The structural story extends beyond central banks. Investment demand is showing signs of renewed strength. ETF inflows, which were negative for most of 2023-2024, turned positive in Q1 2026. Bar and coin demand remains elevated, particularly in Asia, as retail investors respond to high inflation, banking sector instability in select markets, and the lack of attractive alternatives in a low-yield environment. The WGC's mid-year outlook expects investment demand to be positive but likely below 2025 levels, with bar and coin picking up as retail investors continue to accumulate.

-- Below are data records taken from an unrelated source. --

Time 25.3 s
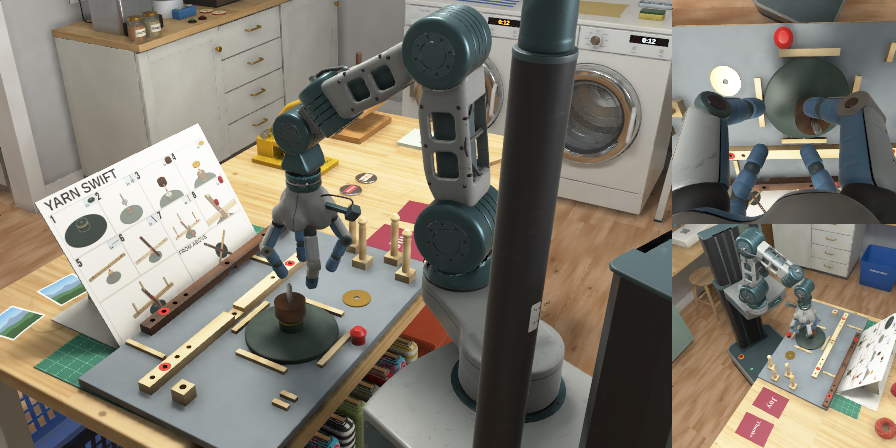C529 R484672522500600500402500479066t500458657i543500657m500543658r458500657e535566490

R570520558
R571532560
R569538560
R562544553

Supply is constrained. Global mine production has been flat to declining since 2020, with depleting reserves, declining ore grades, and longer permitting timelines limiting new capacity. Annual mine production is approximately 3,600 mt, with the top five producing countries — China, Australia, Russia, Canada, and the US — accounting for roughly 45 percent of output. Recycling provides a modest supplementary source but at elevated prices, scrap flows tend to increase, partially capping upside.
Institutional price forecasts for 2026 cluster in a $4,500-5,400/oz range. The World Bank projects precious metals to hit new all-time highs in 2026, with gold up another approximately 8 percent after a 34 percent gain in 2025. Major bank targets generally center on $4,500-4,700/oz as a base case, with upside scenarios toward $5,000/oz if geopolitical risk escalates. The World Gold Council's structural analysis points to a higher floor, not because of macro volatility but because central bank demand has become a permanent demand stream that did not exist at this scale before 2022.

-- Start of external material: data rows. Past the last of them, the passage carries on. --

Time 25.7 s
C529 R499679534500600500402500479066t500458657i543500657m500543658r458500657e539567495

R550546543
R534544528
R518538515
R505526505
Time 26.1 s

Bear case: A decisive shift by the Fed toward aggressive tightening, a surging USD, or a resolution of major geopolitical conflicts would reduce the safe-haven bid. In this scenario, gold could correct to $3,600-3,800/oz. Bull case: Geopolitical escalation, a global recession, or acceleration of central bank de-dollarization would push gold through $5,000/oz toward $5,500/oz. Base case: Central bank buying continues at ~850 t/yr, investment demand remains positive, and gold trades in a $4,200-4,800/oz range through year-end.

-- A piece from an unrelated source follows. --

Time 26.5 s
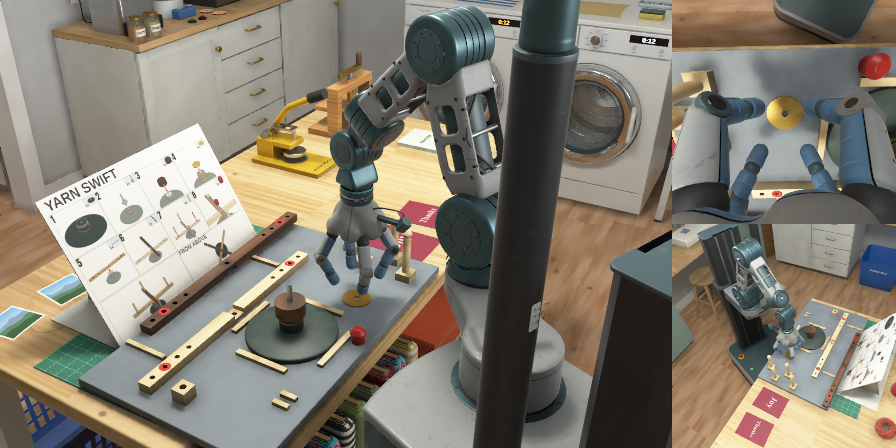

For procurement teams managing gold exposure — a modest category for most industrial buyers but critical for electronics, aerospace, and jewelry sectors — the key structural change is central bank demand. Central banks have purchased approximately 1,000 mt per year for the last four years, roughly double the trajectory of the prior decade. This is not tactical; it is structural portfolio diversification away from USD reserves. WGC's 2026 central bank survey found 89 percent of reserve managers expect global official gold holdings to rise over the next 12 months, and a record 45 percent expect to add to their own reserves. This creates a price floor that did not exist before 2022. For industrial buyers, this means the downside risk in gold is structurally lower than historical norms. A $3,800/oz floor is plausible. The risk is on the upside: if central bank buying continues at its current pace and investment demand (ETFs, bar, coin) returns, prices could test $5,000/oz in 2027. Hedge gold exposure via forward contracts or lease rate strategies, not by reducing inventory below critical minimums. The cost of being caught short in a gold price spike to $5,000/oz exceeds the cost of holding inventory at current levels.